A step-by-step playbook for the 3-touch follow-up sequence that wedding photographers, DJs, and planners use to convert ghosted inquiries into booked weddings.

Luca Greco

Founder, Greco AI Solutions

April 22, 2026

The Sequence That Most Vendors Are Not Running

The 2025-26 Wedding Pro Survey reports the average wedding photographer conversion rate at around 30 percent. Studios that run structured follow-up sequences over 10 days consistently push that number to 40 to 50 percent. The difference between those groups is not portfolio quality or pricing. It is whether the vendor stays in contact with the couple at the right intervals after initial inquiry.

Most vendors send one reply when an inquiry arrives. If the couple does not respond, they move on. That single-reply approach leaves a recoverable portion of leads permanently on the table.

This post is a step-by-step playbook for the 4-touch sequence (the structure is 4 contacts over 10 days, often called the 3-touch follow-up because the initial reply is treated separately). Each touch has a specific purpose, a recommended medium, and copy guidelines.

Before the Sequence: The First Reply

The sequence starts with the first reply, which needs to go out within 60 seconds of the inquiry arriving. Not 60 minutes. Not end of business day. Within 60 seconds.

The reason this window matters: couples sending Knot and WeddingWire inquiries typically contact 5 to 10 vendors in the same session. The first vendor to reply is the one who moves from "one option in a list" to "a real conversation partner." That conversational foothold is much easier to maintain than it is to establish from behind.

The first reply should:

  • Acknowledge something specific the couple mentioned in their inquiry (venue, date, a phrase they used)
  • Ask one question that requires a real answer and moves the conversation forward
  • Be short. Three to five sentences. Nothing more.
  • It should not include a PDF of your packages. Not yet. The couple is not in evaluation mode. They are in conversation-starting mode.

    If you cannot reply within 60 seconds manually because you are shooting or in a meeting, an AI system that monitors your inboxes and generates a personalized first reply is the practical solution. For more on that, see the Wedding Photographers page.

    Touch 1: Hour 0 — The First Reply

    Purpose: Create a conversation and establish momentum.

    Medium: Whatever channel the inquiry came through (Knot message, email, website contact form response).

    Structure:

    Paragraph 1: One sentence acknowledging receipt and one specific reference to their inquiry. "I got your message about your October wedding at [Venue]."

    Paragraph 2: One genuine question. "Can I ask whether you're planning a full-day coverage or primarily ceremony and reception?" or "Is your date still flexible, or is it locked in at October 12th?"

    Paragraph 3: One sentence indicating when you will be back with more. "I'll send over my availability and package overview once I hear back from you."

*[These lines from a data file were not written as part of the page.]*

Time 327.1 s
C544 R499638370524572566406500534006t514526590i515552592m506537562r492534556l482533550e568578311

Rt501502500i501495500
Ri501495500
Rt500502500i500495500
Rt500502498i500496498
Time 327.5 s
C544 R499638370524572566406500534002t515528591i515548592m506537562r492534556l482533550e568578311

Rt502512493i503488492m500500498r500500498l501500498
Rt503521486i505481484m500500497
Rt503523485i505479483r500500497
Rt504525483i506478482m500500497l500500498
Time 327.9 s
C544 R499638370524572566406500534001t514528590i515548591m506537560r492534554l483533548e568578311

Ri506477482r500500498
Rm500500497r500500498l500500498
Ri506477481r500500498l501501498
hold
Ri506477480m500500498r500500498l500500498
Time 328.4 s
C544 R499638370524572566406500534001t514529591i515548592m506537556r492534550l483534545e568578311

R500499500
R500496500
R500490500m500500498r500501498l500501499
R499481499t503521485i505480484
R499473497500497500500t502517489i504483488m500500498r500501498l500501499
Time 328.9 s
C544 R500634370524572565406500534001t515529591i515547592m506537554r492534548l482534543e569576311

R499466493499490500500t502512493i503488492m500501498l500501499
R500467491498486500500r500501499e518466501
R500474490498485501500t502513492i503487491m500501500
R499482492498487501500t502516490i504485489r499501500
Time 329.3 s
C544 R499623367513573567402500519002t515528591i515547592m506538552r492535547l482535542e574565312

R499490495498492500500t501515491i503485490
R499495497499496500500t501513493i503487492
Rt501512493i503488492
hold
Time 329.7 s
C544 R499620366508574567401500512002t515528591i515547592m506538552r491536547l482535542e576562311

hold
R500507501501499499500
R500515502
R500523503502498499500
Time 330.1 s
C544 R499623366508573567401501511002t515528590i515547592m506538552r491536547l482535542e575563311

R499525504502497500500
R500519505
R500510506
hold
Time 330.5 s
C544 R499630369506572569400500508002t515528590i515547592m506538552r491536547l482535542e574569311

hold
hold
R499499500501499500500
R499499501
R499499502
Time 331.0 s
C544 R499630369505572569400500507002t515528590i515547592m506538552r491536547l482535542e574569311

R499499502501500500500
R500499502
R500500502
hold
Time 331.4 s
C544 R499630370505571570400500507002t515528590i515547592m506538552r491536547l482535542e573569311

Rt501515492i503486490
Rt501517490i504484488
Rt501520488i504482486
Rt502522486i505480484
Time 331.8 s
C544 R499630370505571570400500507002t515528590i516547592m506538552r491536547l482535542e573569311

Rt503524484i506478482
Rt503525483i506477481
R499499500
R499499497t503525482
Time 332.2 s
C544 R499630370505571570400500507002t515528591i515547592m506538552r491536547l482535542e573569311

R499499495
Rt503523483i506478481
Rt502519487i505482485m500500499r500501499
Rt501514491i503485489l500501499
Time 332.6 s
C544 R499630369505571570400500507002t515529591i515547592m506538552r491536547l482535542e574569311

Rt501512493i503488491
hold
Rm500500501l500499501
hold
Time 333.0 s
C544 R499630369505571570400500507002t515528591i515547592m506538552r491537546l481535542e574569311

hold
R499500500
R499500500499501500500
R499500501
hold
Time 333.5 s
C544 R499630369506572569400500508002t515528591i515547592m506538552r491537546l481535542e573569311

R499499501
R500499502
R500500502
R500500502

    Total length: 60 to 90 words.

    Common mistake: Including your starting price in the first reply. This forces the couple to evaluate budget fit before they have any emotional investment in working with you. Price conversations convert better after rapport is established, not before.

    Touch 2: Day 1 — The Follow-Up Question

    Purpose: Keep the door open for couples who did not reply to the first message.

    Timing: 20 to 24 hours after the first reply, if no response has been received.

    Medium: Email or text (if you have a mobile number from the inquiry).

    Structure:

    This touch should feel like a natural continuation of the conversation, not like a formal follow-up sequence. A single question that is different from the one you asked in the first reply.

    Example: "Hi [Name], I wanted to check in on my note from yesterday. I was thinking about your venue choice. Are you planning a ceremony and reception at the same location, or are you splitting them?"

    If you did not get venue information in the original inquiry, ask about something else specific: the vibe or aesthetic they are going for, whether they have a videographer booked, whether they have seen any photographers' work that particularly resonated with them.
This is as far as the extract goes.